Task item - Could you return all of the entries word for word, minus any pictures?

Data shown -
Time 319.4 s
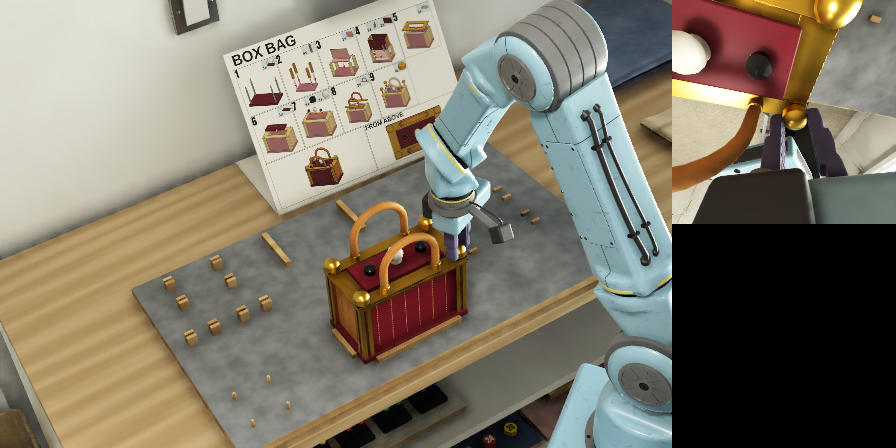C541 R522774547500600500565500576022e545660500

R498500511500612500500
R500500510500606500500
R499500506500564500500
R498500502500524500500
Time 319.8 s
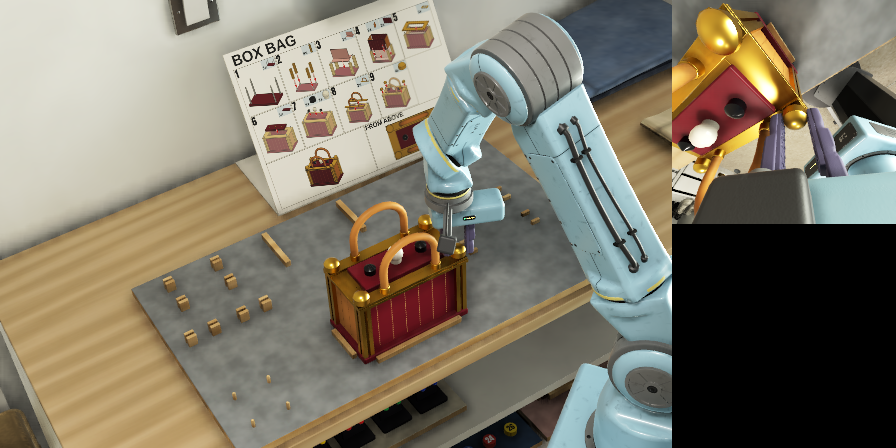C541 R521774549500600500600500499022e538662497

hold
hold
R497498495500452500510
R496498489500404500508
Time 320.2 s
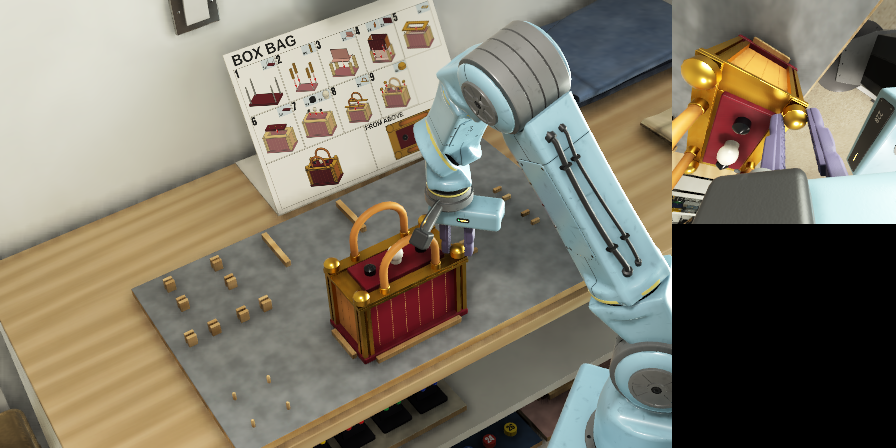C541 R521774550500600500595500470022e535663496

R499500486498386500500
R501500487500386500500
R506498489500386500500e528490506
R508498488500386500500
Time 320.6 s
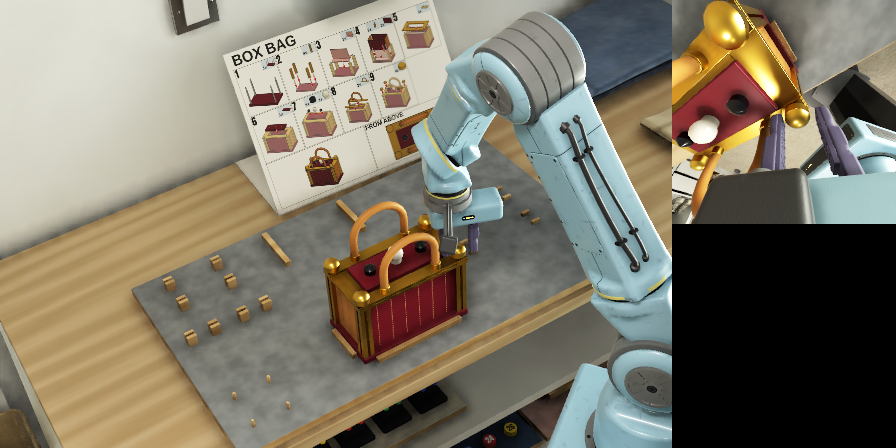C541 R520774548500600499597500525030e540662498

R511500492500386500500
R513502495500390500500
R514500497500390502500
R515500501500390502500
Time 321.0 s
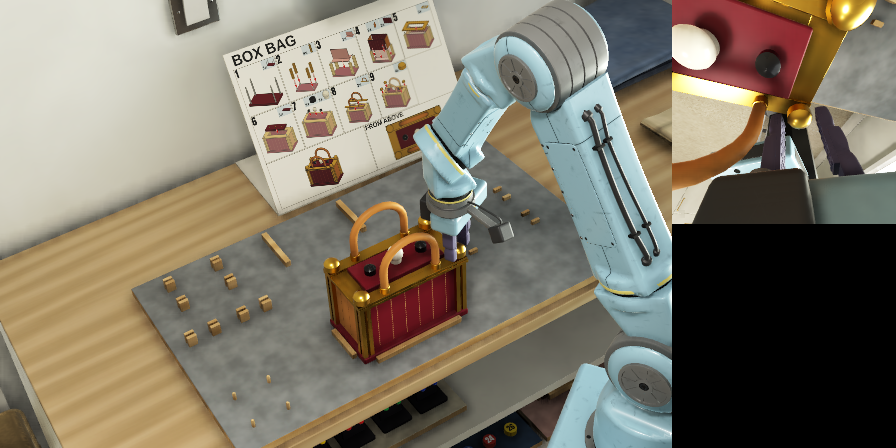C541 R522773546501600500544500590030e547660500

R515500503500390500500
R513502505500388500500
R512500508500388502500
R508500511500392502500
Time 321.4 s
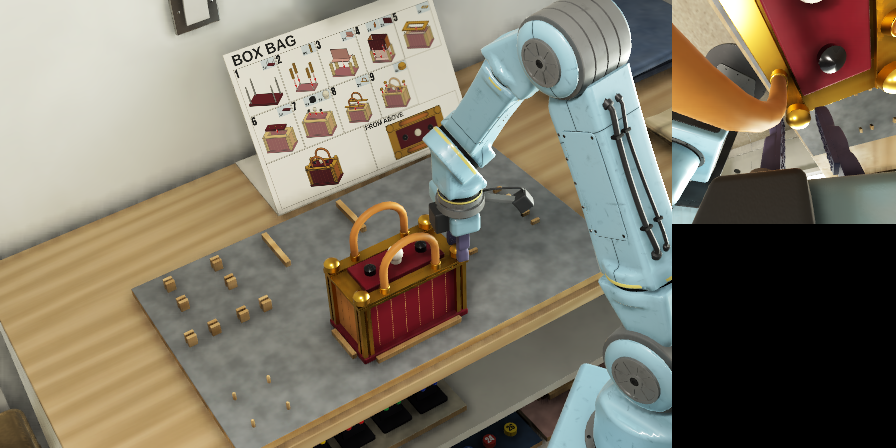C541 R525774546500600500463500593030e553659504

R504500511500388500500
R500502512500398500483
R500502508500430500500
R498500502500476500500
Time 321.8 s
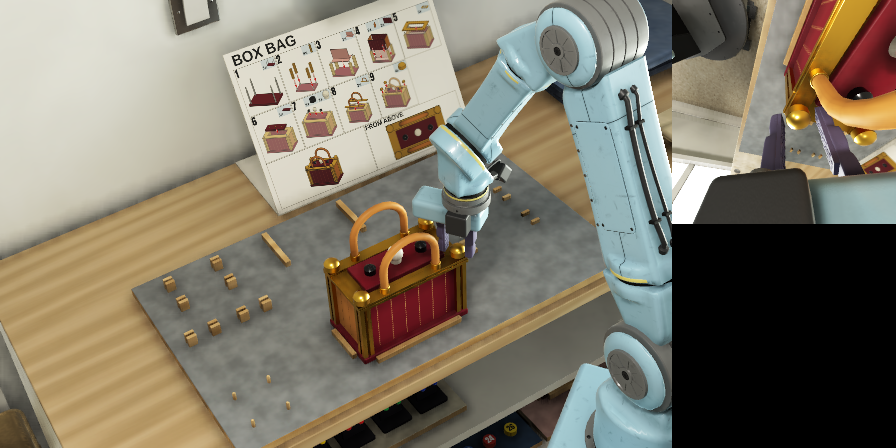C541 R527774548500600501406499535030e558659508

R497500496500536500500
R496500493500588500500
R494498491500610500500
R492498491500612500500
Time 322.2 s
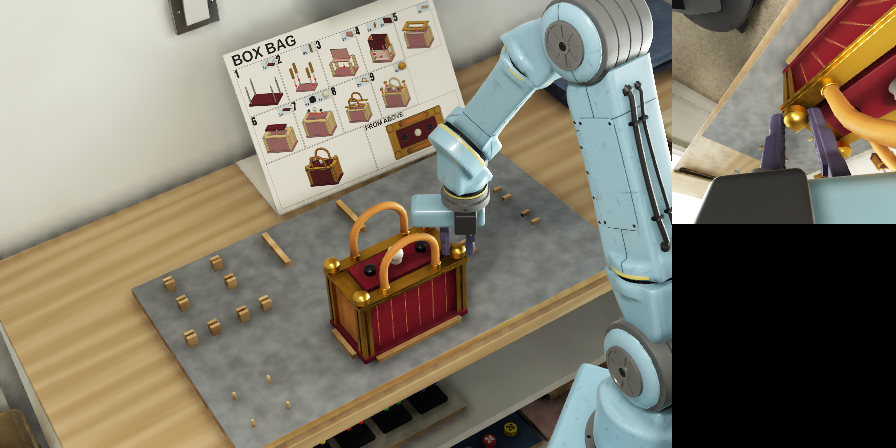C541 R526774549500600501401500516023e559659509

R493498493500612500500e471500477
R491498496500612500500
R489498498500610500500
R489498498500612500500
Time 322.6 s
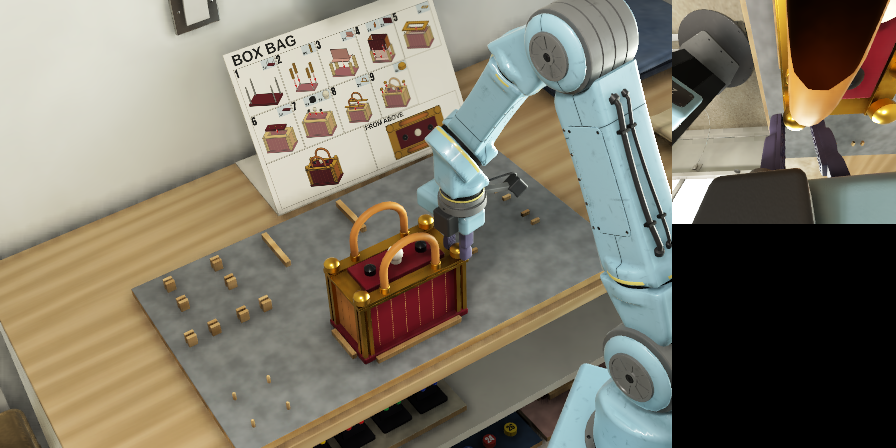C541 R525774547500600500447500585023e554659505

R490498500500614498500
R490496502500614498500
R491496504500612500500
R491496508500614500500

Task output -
Time 319.4 s
C541 R522774547500600500565500576022e545660500

R498500511500612500500
R500500510500606500500
R499500506500564500500
R498500502500524500500
Time 319.8 s
C541 R521774549500600500600500499022e538662497

hold
hold
R497498495500452500510
R496498489500404500508
Time 320.2 s
C541 R521774550500600500595500470022e535663496

R499500486498386500500
R501500487500386500500
R506498489500386500500e528490506
R508498488500386500500
Time 320.6 s
C541 R520774548500600499597500525030e540662498

R511500492500386500500
R513502495500390500500
R514500497500390502500
R515500501500390502500
Time 321.0 s
C541 R522773546501600500544500590030e547660500

R515500503500390500500
R513502505500388500500
R512500508500388502500
R508500511500392502500
Time 321.4 s
C541 R525774546500600500463500593030e553659504

R504500511500388500500
R500502512500398500483
R500502508500430500500
R498500502500476500500
Time 321.8 s
C541 R527774548500600501406499535030e558659508

R497500496500536500500
R496500493500588500500
R494498491500610500500
R492498491500612500500
Time 322.2 s
C541 R526774549500600501401500516023e559659509

R493498493500612500500e471500477
R491498496500612500500
R489498498500610500500
R489498498500612500500
Time 322.6 s
C541 R525774547500600500447500585023e554659505

R490498500500614498500
R490496502500614498500
R491496504500612500500
R491496508500614500500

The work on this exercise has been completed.